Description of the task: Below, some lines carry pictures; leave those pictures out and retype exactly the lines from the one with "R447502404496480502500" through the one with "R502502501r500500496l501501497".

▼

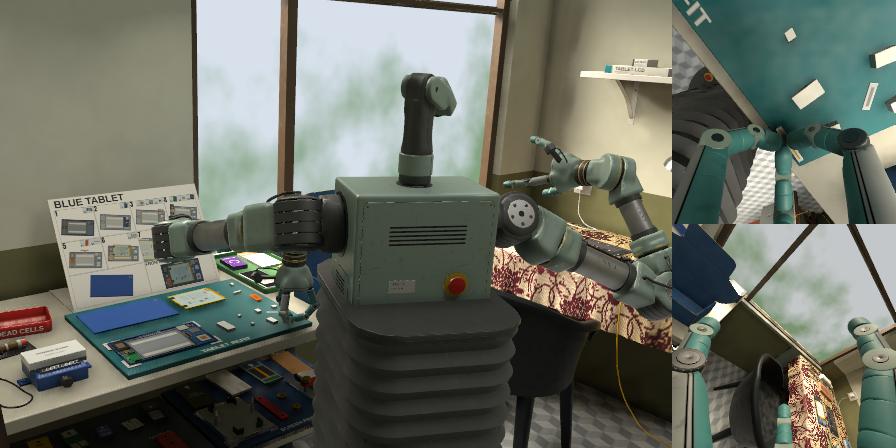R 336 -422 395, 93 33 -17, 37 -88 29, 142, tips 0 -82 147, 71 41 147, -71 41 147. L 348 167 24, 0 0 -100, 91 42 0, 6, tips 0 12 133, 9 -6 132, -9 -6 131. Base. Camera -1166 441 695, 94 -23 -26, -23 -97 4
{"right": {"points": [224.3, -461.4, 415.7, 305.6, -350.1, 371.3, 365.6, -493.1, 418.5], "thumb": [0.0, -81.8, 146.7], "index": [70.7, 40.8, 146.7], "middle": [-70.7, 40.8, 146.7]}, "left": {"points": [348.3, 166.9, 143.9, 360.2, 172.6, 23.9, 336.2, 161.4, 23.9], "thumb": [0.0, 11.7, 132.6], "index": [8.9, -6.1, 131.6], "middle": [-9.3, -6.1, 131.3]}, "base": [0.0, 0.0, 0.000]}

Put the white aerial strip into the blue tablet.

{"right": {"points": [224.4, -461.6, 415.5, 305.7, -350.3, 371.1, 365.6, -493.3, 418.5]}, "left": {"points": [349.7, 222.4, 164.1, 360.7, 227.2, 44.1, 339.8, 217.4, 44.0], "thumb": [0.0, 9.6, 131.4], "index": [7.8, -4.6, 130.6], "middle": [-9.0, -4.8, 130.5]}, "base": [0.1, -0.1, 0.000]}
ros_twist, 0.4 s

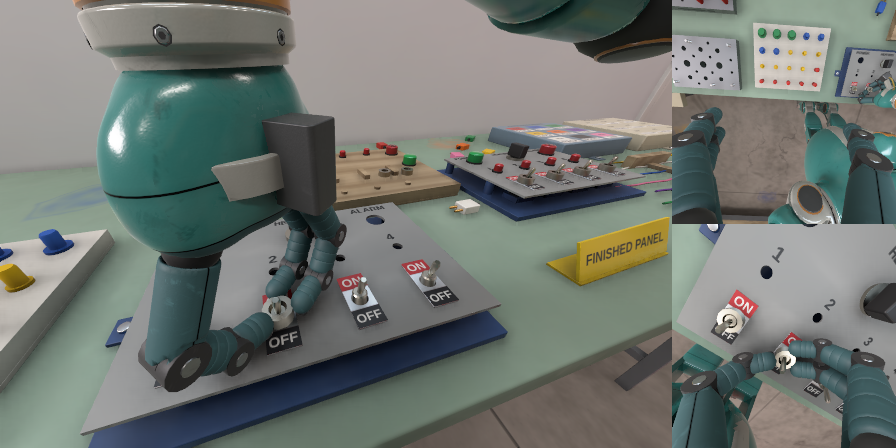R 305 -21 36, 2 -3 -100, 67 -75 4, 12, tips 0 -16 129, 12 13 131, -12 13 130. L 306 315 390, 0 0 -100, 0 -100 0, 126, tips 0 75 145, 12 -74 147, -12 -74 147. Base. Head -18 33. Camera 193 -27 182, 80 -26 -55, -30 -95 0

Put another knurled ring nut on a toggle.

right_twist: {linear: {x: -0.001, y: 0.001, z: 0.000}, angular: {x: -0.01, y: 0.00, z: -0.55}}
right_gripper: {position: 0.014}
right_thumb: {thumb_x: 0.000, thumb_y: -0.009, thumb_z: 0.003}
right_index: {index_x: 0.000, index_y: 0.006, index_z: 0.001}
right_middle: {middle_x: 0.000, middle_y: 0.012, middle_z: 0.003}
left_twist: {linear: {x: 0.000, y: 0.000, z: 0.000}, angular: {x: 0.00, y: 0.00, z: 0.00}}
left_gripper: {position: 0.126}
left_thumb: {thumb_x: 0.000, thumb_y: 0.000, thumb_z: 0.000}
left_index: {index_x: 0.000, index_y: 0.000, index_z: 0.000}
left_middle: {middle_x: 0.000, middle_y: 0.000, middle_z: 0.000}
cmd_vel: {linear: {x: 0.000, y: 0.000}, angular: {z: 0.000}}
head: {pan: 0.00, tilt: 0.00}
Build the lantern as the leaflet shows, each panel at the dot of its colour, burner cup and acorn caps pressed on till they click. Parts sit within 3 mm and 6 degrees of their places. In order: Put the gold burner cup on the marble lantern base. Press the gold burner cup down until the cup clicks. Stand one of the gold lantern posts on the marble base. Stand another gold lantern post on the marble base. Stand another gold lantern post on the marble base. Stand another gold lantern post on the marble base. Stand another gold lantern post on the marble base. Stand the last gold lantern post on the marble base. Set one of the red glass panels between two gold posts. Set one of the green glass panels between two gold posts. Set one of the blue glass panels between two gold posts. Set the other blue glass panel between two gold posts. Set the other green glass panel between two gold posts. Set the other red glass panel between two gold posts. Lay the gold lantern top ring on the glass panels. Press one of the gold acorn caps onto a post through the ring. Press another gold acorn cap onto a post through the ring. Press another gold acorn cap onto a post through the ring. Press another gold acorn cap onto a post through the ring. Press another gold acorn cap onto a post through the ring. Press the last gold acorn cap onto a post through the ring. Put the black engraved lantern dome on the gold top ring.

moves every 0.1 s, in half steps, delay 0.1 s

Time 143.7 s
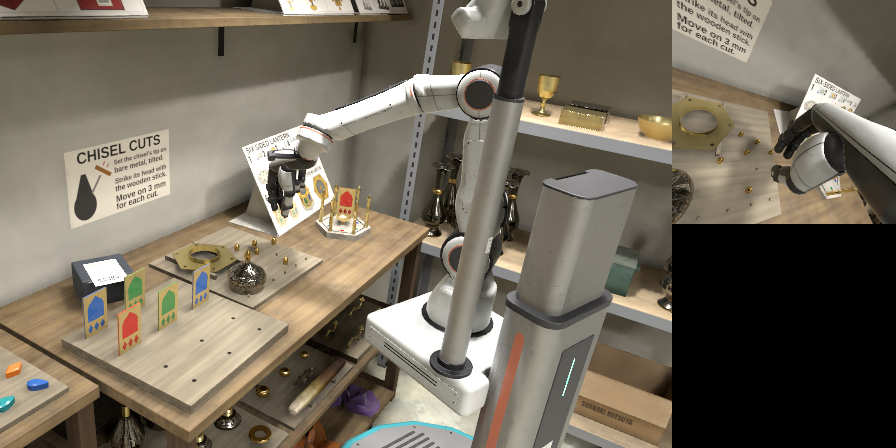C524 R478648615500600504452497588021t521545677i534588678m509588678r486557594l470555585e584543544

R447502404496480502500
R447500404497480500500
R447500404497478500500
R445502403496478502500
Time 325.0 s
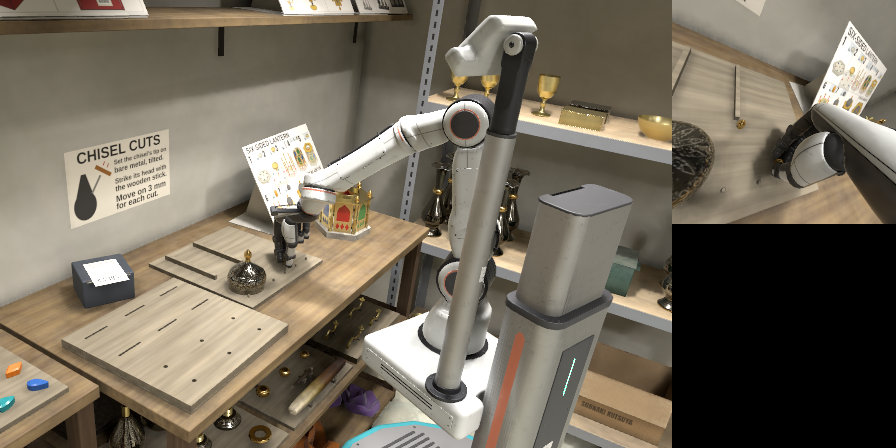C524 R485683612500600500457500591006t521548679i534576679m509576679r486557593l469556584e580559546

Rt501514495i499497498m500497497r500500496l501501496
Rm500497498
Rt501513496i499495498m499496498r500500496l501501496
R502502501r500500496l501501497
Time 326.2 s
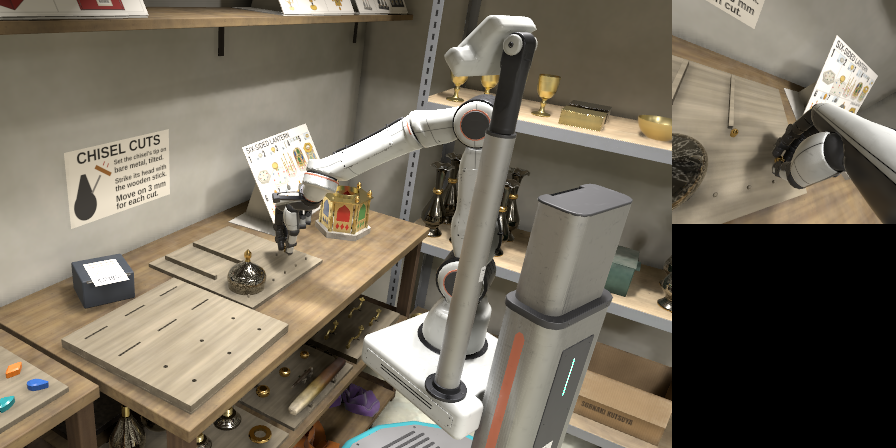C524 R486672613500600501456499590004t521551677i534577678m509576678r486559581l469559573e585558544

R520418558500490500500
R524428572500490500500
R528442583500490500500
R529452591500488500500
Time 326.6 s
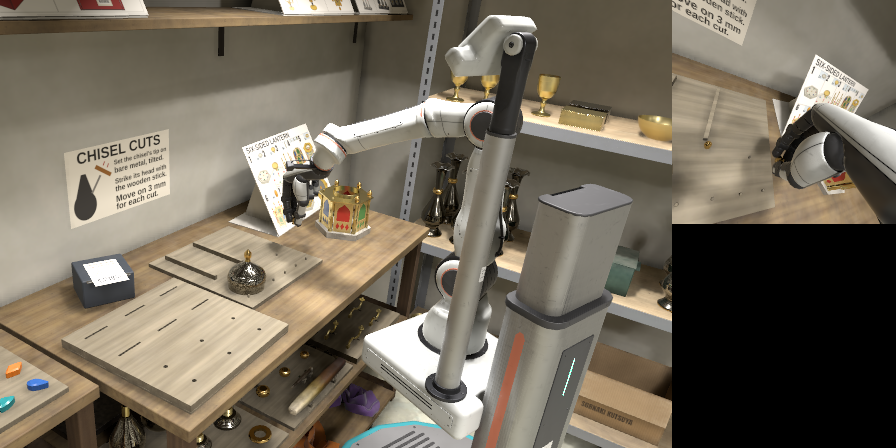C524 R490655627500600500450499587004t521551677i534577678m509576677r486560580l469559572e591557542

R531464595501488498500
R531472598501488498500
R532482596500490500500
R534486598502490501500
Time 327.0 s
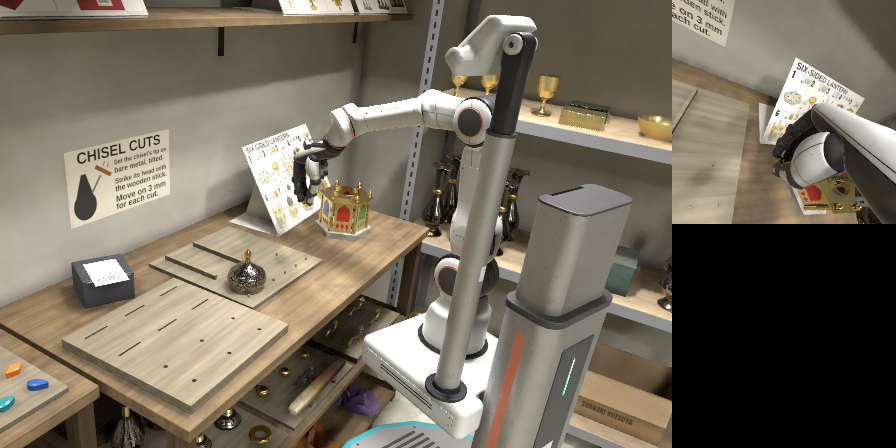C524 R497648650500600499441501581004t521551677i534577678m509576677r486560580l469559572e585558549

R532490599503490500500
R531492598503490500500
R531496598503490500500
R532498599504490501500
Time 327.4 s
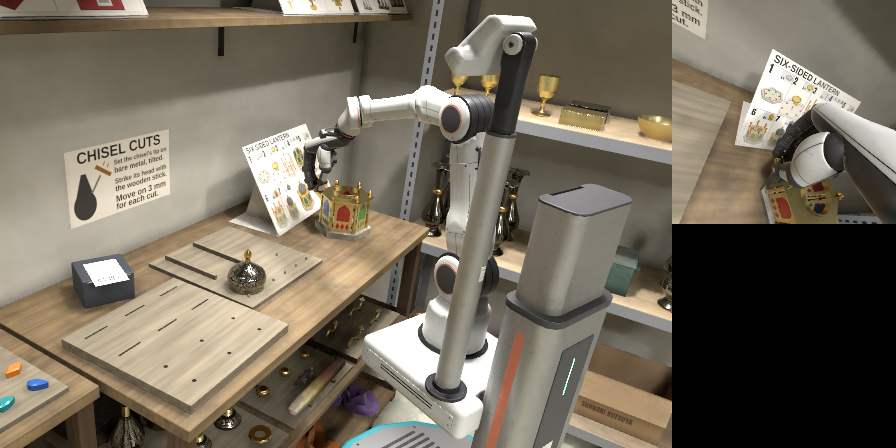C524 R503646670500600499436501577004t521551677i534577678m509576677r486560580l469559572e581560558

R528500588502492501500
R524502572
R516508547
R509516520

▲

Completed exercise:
R447502404496480502500
R447500404497480500500
R447500404497478500500
R445502403496478502500
Time 325.0 s
C524 R485683612500600500457500591006t521548679i534576679m509576679r486557593l469556584e580559546

Rt501514495i499497498m500497497r500500496l501501496
Rm500497498
Rt501513496i499495498m499496498r500500496l501501496
R502502501r500500496l501501497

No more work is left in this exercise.